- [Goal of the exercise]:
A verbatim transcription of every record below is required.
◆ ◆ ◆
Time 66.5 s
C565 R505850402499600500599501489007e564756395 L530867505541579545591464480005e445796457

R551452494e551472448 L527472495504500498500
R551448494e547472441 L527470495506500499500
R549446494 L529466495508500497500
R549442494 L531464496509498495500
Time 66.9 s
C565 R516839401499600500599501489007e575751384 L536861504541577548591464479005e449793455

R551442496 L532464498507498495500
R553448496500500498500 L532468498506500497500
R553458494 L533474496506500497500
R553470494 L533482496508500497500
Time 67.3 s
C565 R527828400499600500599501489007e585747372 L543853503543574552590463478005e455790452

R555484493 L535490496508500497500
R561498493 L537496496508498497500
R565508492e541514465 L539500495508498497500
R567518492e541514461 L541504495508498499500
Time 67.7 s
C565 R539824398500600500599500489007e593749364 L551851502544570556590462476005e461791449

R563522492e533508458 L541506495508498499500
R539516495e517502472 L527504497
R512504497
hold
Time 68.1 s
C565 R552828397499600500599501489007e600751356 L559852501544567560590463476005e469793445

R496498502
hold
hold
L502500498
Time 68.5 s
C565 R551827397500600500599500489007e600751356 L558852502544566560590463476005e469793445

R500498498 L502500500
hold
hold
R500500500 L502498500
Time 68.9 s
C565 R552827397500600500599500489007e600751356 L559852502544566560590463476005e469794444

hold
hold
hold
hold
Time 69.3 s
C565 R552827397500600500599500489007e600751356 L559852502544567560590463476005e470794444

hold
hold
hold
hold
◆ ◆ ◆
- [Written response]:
Time 66.5 s
C565 R505850402499600500599501489007e564756395 L530867505541579545591464480005e445796457

R551452494e551472448 L527472495504500498500
R551448494e547472441 L527470495506500499500
R549446494 L529466495508500497500
R549442494 L531464496509498495500
Time 66.9 s
C565 R516839401499600500599501489007e575751384 L536861504541577548591464479005e449793455

R551442496 L532464498507498495500
R553448496500500498500 L532468498506500497500
R553458494 L533474496506500497500
R553470494 L533482496508500497500
Time 67.3 s
C565 R527828400499600500599501489007e585747372 L543853503543574552590463478005e455790452

R555484493 L535490496508500497500
R561498493 L537496496508498497500
R565508492e541514465 L539500495508498497500
R567518492e541514461 L541504495508498499500
Time 67.7 s
C565 R539824398500600500599500489007e593749364 L551851502544570556590462476005e461791449

R563522492e533508458 L541506495508498499500
R539516495e517502472 L527504497
R512504497
hold
Time 68.1 s
C565 R552828397499600500599501489007e600751356 L559852501544567560590463476005e469793445

R496498502
hold
hold
L502500498
Time 68.5 s
C565 R551827397500600500599500489007e600751356 L558852502544566560590463476005e469793445

R500498498 L502500500
hold
hold
R500500500 L502498500
Time 68.9 s
C565 R552827397500600500599500489007e600751356 L559852502544566560590463476005e469794444

hold
hold
hold
hold
Time 69.3 s
C565 R552827397500600500599500489007e600751356 L559852502544567560590463476005e470794444

hold
hold
hold
hold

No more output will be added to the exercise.